The Law of the Sea and the Rome Statute Concept of Territory

The Law of the Sea and the Rome Statute Concept of Territory

[Dr. Michael Kearney is a legal researcher with Al-Haq.]

A March 2020 Amicus Brief submitted by Palestinian human rights organisations, including Al-Haq, to the Pre-Trial Chamber of the International Criminal Court suggested that the Court’s territorial jurisdiction extends to Palestine’s Exclusive Economic Zone.
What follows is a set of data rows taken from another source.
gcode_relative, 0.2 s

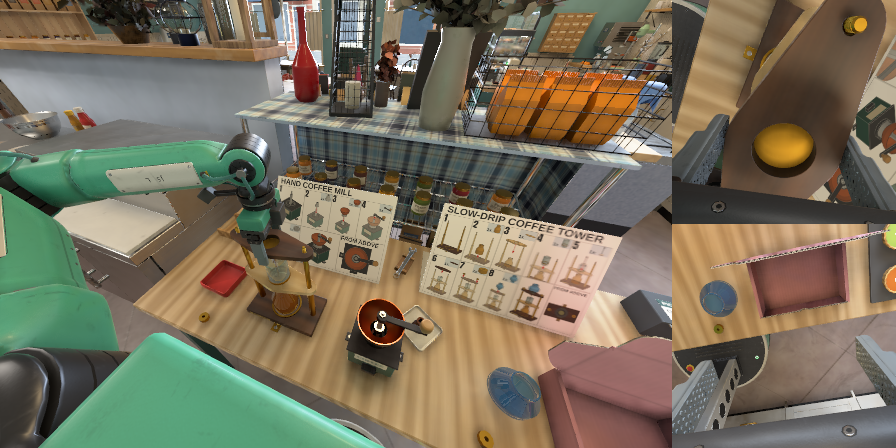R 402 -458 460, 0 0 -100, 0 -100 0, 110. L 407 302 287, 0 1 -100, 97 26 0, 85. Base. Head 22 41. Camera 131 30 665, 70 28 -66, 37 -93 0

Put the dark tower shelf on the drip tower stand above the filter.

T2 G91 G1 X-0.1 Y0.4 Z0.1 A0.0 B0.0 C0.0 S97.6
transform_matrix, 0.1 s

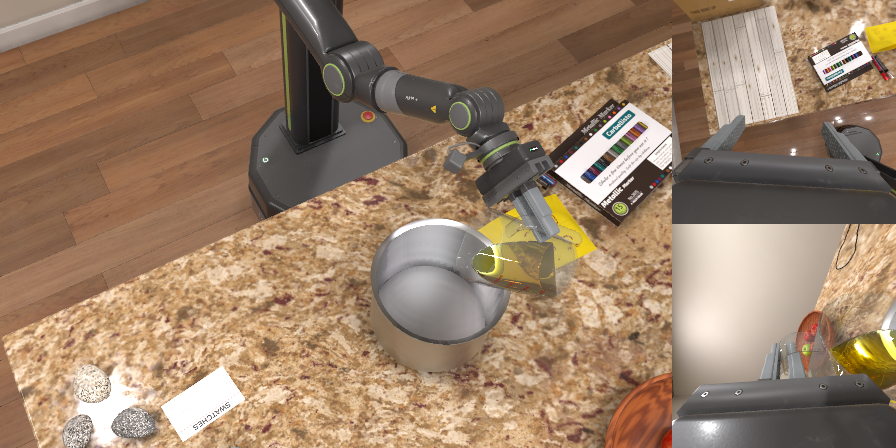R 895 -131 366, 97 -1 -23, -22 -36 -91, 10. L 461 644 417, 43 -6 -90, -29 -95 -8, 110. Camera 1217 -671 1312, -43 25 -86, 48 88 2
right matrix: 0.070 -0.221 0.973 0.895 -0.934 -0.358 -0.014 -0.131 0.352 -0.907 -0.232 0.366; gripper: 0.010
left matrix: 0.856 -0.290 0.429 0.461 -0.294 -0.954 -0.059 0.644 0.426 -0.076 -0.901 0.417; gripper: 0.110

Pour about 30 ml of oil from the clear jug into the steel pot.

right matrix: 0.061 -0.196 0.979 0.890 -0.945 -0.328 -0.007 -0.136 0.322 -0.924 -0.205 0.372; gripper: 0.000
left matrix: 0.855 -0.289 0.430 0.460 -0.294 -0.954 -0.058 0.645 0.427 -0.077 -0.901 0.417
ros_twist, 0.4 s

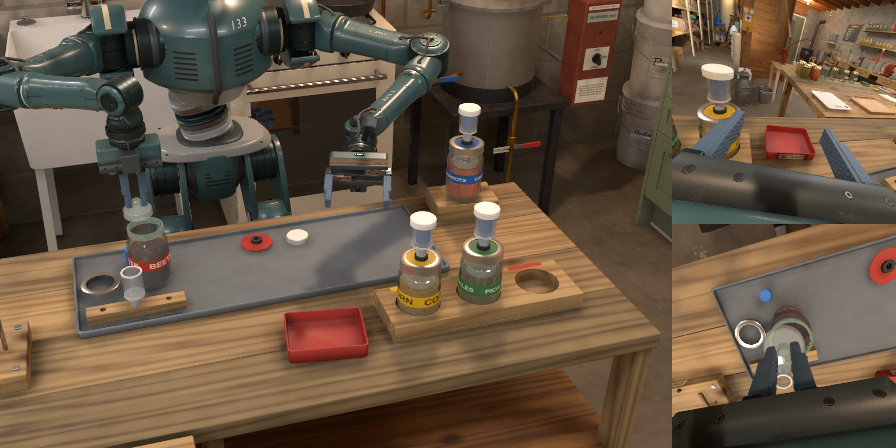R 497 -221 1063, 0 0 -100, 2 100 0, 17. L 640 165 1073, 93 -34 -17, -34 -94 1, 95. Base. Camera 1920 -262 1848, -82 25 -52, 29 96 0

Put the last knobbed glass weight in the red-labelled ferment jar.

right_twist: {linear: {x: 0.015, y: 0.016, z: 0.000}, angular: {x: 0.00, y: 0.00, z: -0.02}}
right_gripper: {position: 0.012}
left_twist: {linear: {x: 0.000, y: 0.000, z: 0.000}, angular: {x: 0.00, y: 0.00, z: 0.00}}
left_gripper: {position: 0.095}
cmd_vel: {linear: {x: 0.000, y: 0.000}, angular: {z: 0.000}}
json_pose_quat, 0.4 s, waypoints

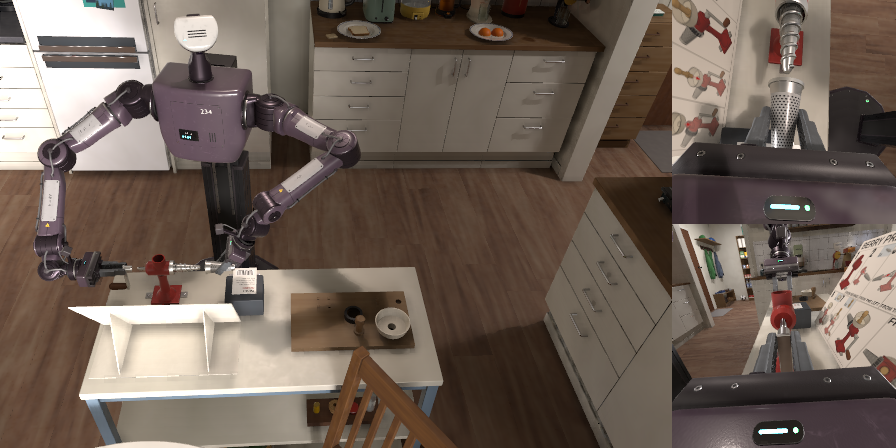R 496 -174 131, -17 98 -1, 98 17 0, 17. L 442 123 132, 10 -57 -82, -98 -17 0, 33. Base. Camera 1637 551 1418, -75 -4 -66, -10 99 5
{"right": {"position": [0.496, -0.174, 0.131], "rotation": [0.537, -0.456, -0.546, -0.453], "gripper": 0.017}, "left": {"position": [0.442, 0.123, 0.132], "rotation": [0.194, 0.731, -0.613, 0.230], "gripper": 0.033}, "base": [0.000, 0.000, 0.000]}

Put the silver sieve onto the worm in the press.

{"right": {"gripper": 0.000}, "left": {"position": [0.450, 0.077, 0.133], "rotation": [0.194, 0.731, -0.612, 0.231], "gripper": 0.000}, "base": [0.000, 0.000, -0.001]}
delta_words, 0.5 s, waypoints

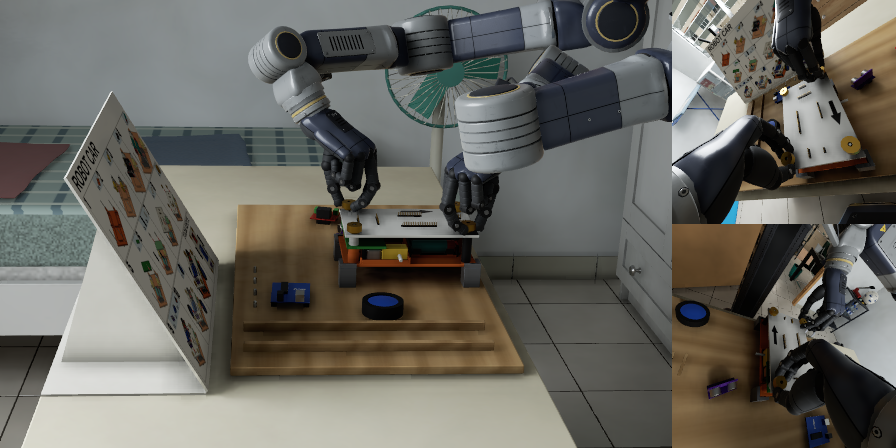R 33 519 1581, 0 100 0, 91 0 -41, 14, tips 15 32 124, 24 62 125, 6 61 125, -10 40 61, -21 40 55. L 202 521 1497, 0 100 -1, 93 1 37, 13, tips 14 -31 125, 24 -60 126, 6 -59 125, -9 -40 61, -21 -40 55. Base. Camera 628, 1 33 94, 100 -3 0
The Exclusive Economic Zone (EEZ), a jurisdictional space derived from the UN Convention on the Law of the Sea, was proclaimed by Palestine in September 2019. In April 2020 the Office of the Prosecutor disagreed with the Amicus contention, arguing that ‘the rights associated with this legal concept—which emanates from another treaty regime—do not amount to “territory” for the purpose of article 12(2)(a) of the Statute’. The Prosecutor asserted that while UNCLOS ‘confers certain rights and functional jurisdiction to the coastal State for particular purposes in such areas, this conferral does not have the effect of extending the scope of the relevant State’s territory but instead only enables the State to exercise its authority outside its territory (i.e., extraterritorially) in certain defined circumstances.’ (para 97) This comment will argue that the Prosecutor’s approach incorrectly diverges from that of the law of the sea jurisprudence, and that the ICC can exercise article 12 territorial jurisdiction over a member state’s EEZ.
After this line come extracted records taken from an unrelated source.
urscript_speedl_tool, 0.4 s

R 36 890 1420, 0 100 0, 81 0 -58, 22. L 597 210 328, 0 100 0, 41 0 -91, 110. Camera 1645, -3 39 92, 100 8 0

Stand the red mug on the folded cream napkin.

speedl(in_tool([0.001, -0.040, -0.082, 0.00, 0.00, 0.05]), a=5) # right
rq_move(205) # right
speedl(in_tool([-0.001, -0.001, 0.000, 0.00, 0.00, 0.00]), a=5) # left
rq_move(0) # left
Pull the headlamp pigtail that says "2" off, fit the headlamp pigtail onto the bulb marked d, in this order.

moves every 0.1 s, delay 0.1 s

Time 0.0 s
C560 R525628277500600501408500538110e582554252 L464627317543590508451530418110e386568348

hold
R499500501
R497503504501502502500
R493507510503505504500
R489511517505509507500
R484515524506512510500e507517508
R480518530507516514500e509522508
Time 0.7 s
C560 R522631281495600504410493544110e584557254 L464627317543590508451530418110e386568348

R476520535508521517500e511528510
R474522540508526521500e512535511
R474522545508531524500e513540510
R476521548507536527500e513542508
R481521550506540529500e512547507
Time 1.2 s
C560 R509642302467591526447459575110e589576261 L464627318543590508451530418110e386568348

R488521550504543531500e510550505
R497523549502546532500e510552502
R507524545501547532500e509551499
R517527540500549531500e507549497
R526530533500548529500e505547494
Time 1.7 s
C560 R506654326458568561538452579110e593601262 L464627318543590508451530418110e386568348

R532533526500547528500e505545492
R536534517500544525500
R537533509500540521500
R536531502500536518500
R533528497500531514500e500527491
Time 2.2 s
UNCLOS and the Exclusive Economic Zone

Articles 55-75 of UNCLOS provide for the EEZ as a jurisdictional zone distinct from the sovereign area of the coastal state’s territorial waters or the regime of the high seas. Article 58.1 UNCLOS guarantees the right of all sates to exercise high seas freedoms in this Zone to the extent that they are ‘internationally lawful uses of the sea related to these freedoms’. Article 56 provides that:   

1. ‘In the exclusive economic zone, the coastal State has: (a) sovereign rights for the purpose of exploring and exploiting, conserving and managing the natural resources, whether living or non-living, […] and with regard to other activities for the economic exploitation and exploration of the zone, […] (b) jurisdiction as provided for in the relevant provisions of this Convention with regard to: (i) the establishment and use of artificial islands, installations and structures […] (ii) marine scientific research; (iii) the protection and preservation of the marine environment; (c) other rights and duties provided for in this Convention.
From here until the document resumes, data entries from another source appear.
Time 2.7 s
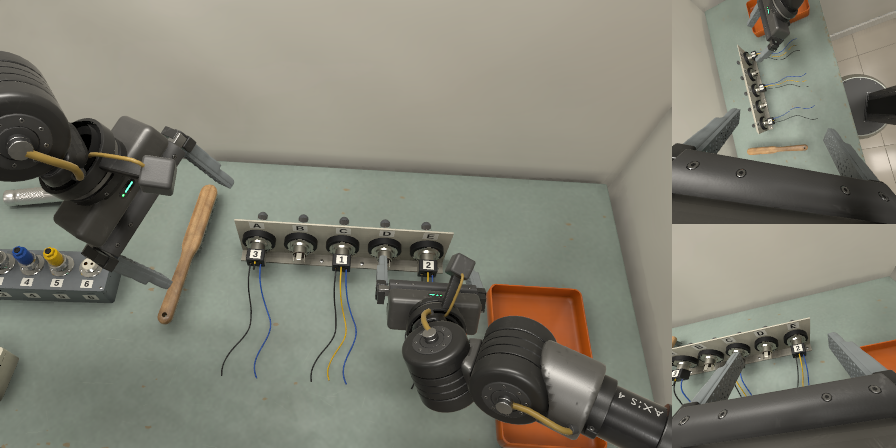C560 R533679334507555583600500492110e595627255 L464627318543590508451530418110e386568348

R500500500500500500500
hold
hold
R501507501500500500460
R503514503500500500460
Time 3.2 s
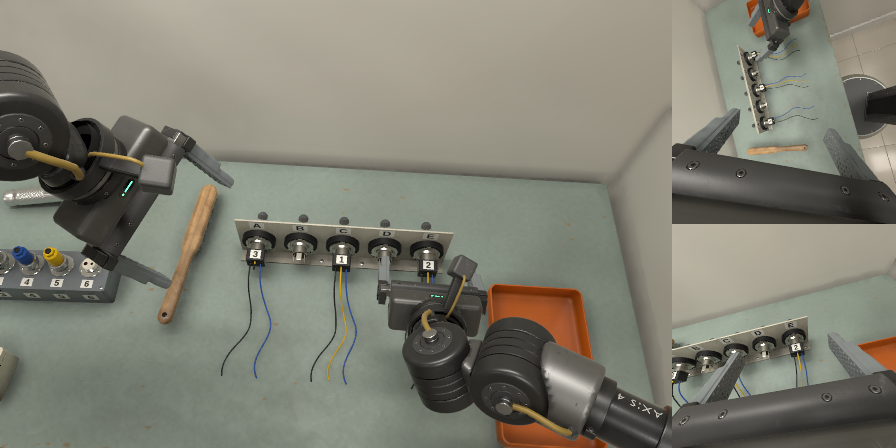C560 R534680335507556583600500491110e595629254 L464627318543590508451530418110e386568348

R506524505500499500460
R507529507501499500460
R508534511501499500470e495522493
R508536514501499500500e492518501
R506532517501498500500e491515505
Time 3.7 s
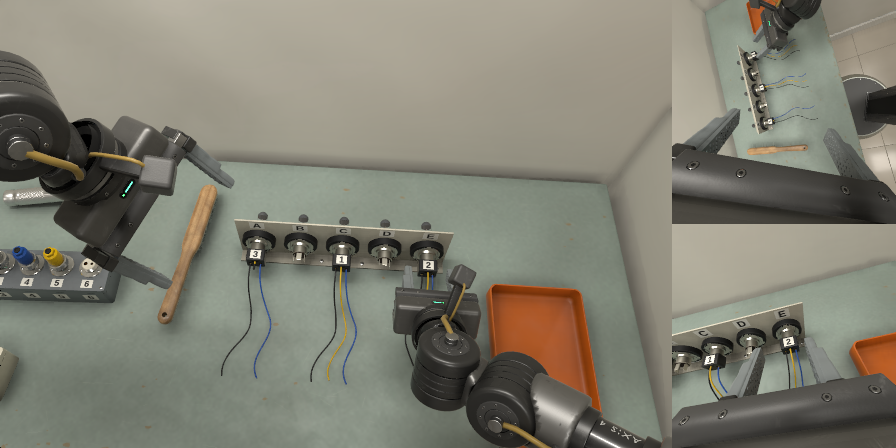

That UNCLOS can accommodate other legal regimes not explicitly acknowledged in the treaty is not controversial. Stuart Kaye for example, by reference to the fact that the freedoms of the high seas are subject to the conditions set down in UNCLOS ‘and other rules of international law’, states that Article 87.1, ‘makes it clear that the LOSC is not intended to be the only source of law in relation to the use of the high seas or EEZ.’ (p 352)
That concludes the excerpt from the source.